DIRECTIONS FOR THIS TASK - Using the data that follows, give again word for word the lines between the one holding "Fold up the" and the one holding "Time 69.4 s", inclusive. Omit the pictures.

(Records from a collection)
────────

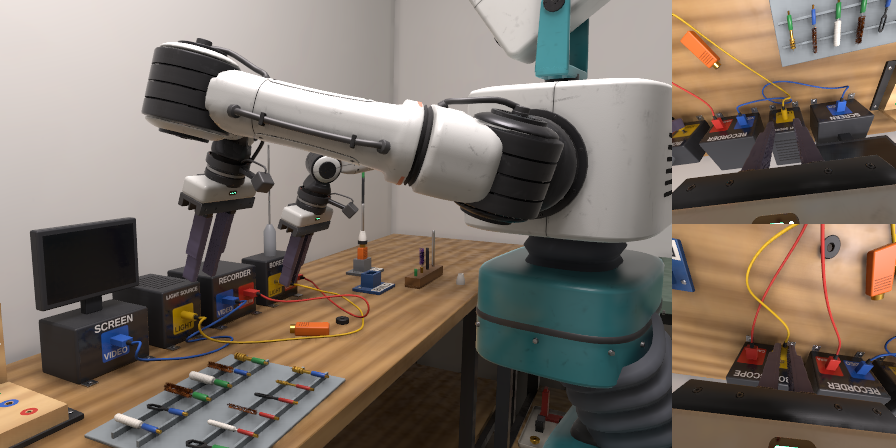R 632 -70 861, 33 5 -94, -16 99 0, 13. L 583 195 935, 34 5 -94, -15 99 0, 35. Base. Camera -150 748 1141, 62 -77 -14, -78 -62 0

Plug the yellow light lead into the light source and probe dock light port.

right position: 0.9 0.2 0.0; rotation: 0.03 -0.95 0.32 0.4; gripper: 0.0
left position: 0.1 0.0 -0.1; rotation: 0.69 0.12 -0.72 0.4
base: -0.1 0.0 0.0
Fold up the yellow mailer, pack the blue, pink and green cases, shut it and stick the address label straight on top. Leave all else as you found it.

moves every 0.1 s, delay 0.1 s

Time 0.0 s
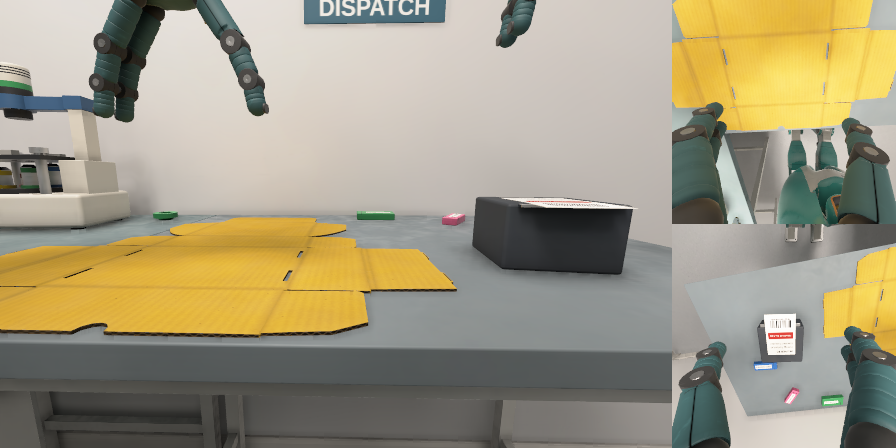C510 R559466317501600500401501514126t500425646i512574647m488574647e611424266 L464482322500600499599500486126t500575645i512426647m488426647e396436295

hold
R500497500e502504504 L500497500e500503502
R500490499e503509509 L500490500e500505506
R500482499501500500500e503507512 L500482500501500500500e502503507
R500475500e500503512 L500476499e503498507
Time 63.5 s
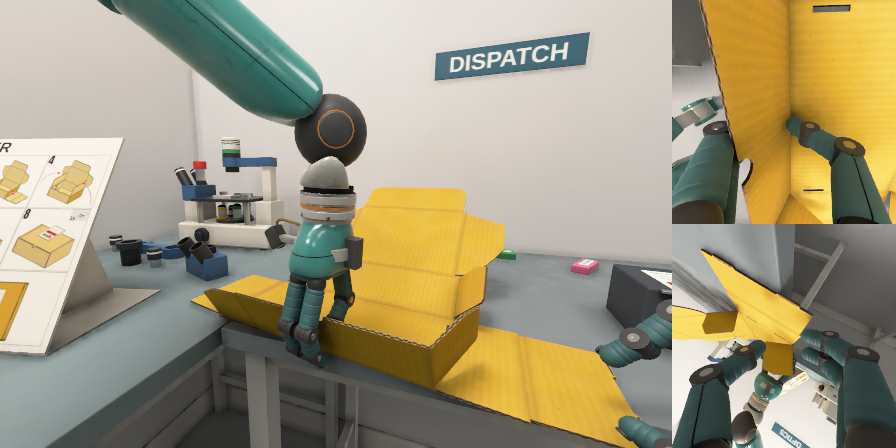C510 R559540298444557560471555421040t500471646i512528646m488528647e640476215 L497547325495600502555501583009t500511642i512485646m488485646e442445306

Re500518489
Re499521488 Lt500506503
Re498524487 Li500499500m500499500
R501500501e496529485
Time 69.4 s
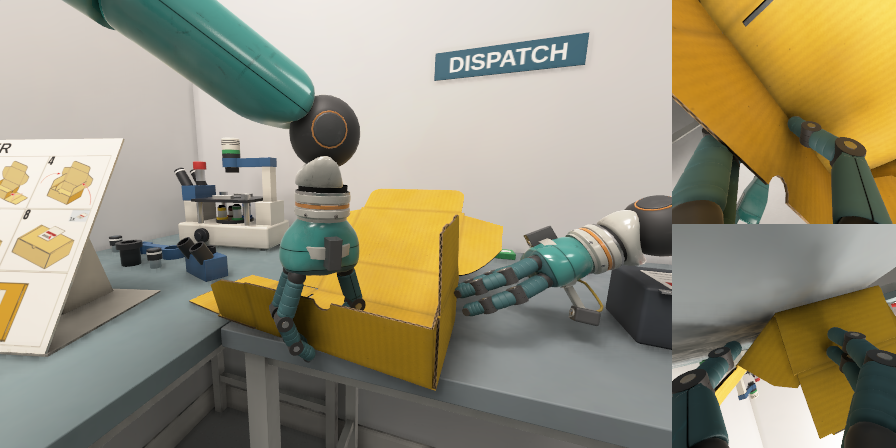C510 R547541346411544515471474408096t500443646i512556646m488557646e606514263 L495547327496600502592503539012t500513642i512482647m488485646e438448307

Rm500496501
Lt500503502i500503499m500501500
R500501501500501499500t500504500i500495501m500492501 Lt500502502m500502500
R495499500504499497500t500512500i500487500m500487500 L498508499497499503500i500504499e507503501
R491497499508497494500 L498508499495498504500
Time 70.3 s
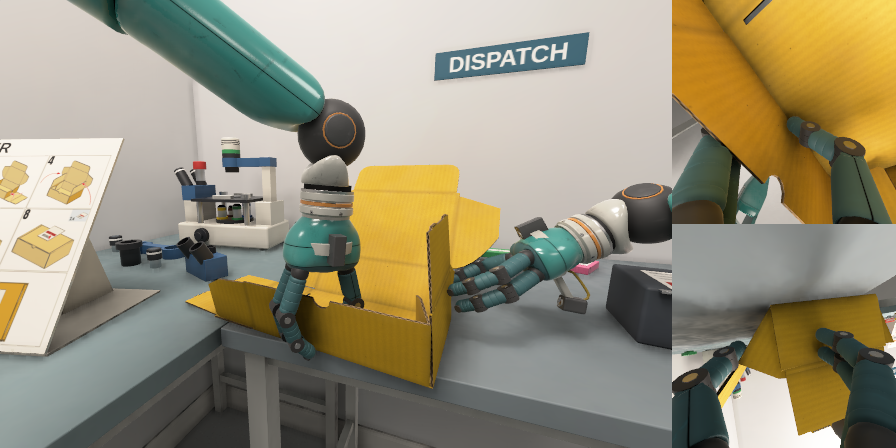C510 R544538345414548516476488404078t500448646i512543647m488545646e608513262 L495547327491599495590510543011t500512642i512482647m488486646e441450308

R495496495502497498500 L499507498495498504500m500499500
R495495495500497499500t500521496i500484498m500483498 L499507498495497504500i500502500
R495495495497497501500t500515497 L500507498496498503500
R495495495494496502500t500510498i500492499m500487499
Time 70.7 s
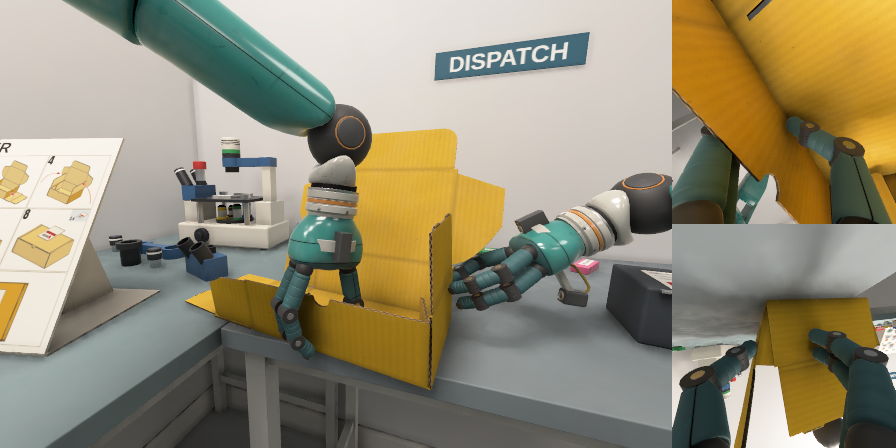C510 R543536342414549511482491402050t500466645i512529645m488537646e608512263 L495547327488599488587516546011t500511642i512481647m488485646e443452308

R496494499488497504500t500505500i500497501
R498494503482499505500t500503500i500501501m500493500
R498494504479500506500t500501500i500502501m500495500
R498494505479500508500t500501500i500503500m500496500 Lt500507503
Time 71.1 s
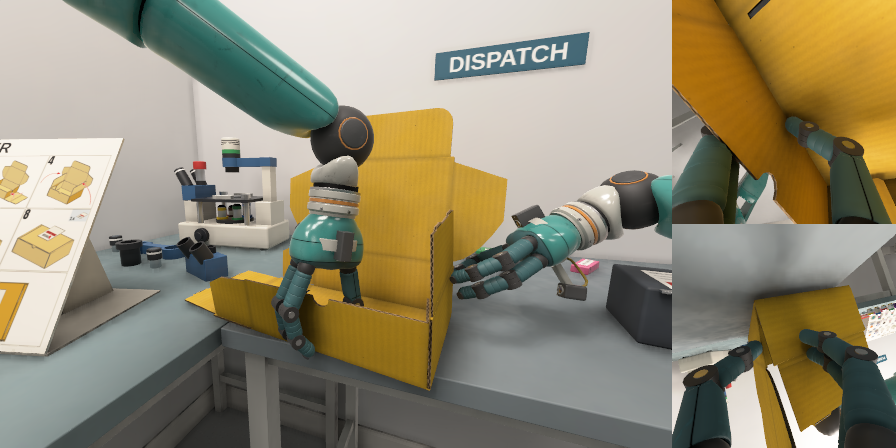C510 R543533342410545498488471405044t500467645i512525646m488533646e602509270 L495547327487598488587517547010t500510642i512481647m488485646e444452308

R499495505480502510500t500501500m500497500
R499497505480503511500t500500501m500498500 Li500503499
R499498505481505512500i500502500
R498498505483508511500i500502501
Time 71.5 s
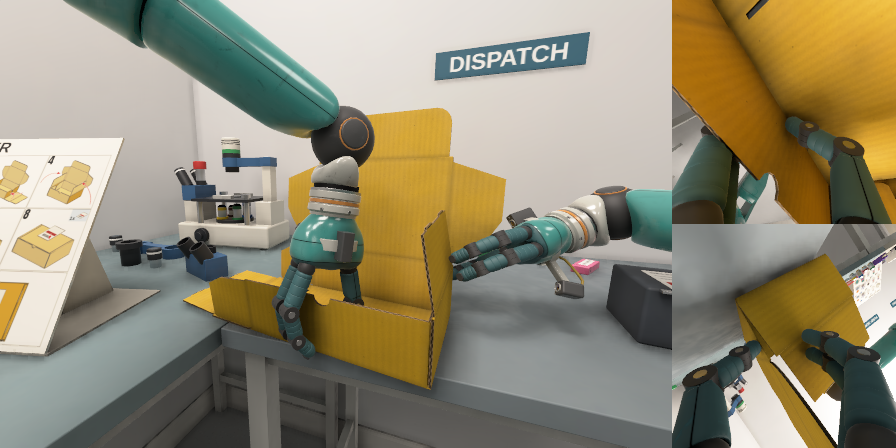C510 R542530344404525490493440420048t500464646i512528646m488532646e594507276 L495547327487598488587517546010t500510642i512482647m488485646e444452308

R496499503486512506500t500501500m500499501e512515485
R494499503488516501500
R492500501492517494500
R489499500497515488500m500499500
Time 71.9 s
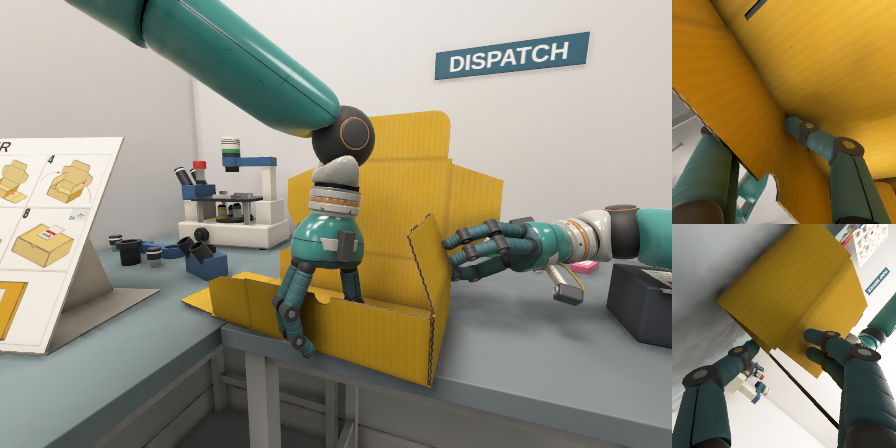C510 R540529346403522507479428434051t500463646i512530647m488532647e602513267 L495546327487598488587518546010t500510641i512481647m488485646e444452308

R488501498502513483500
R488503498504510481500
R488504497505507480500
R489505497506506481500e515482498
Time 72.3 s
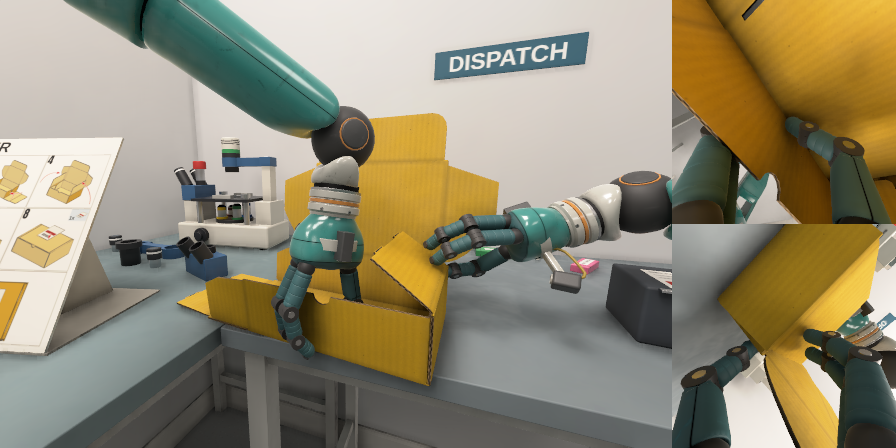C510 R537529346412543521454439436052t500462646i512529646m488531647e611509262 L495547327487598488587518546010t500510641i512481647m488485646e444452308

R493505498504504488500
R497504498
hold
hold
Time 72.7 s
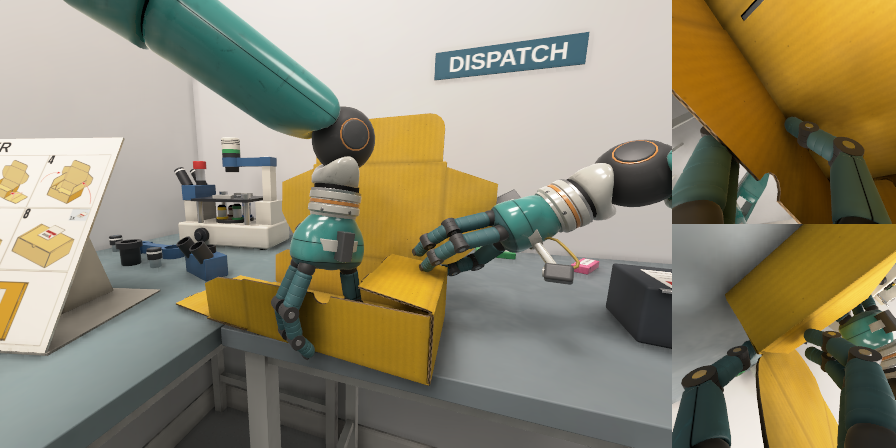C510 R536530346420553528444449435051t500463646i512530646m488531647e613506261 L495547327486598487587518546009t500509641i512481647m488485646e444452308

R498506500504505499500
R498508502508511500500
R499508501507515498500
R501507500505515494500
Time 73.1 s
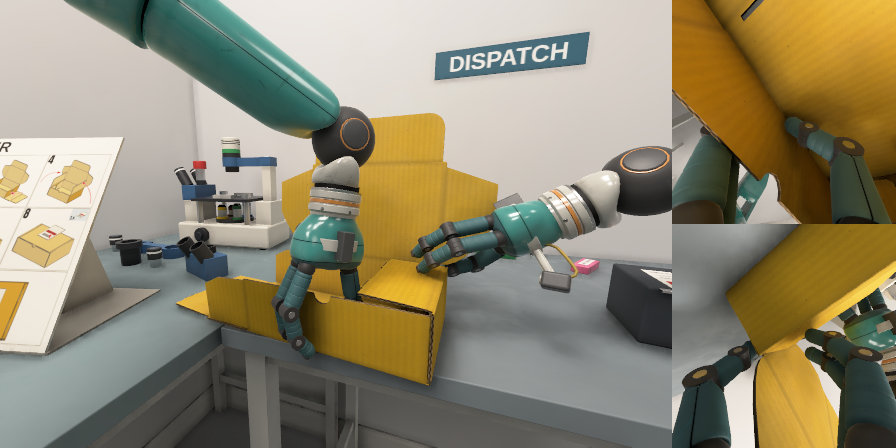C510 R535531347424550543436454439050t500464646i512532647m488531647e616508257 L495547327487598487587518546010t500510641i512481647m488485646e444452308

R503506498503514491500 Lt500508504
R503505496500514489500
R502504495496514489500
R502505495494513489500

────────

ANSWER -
Fold up the yellow mailer, pack the blue, pink and green cases, shut it and stick the address label straight on top. Leave all else as you found it.

moves every 0.1 s, delay 0.1 s

Time 0.0 s
C510 R559466317501600500401501514126t500425646i512574647m488574647e611424266 L464482322500600499599500486126t500575645i512426647m488426647e396436295

hold
R500497500e502504504 L500497500e500503502
R500490499e503509509 L500490500e500505506
R500482499501500500500e503507512 L500482500501500500500e502503507
R500475500e500503512 L500476499e503498507
Time 63.5 s
C510 R559540298444557560471555421040t500471646i512528646m488528647e640476215 L497547325495600502555501583009t500511642i512485646m488485646e442445306

Re500518489
Re499521488 Lt500506503
Re498524487 Li500499500m500499500
R501500501e496529485
Time 69.4 s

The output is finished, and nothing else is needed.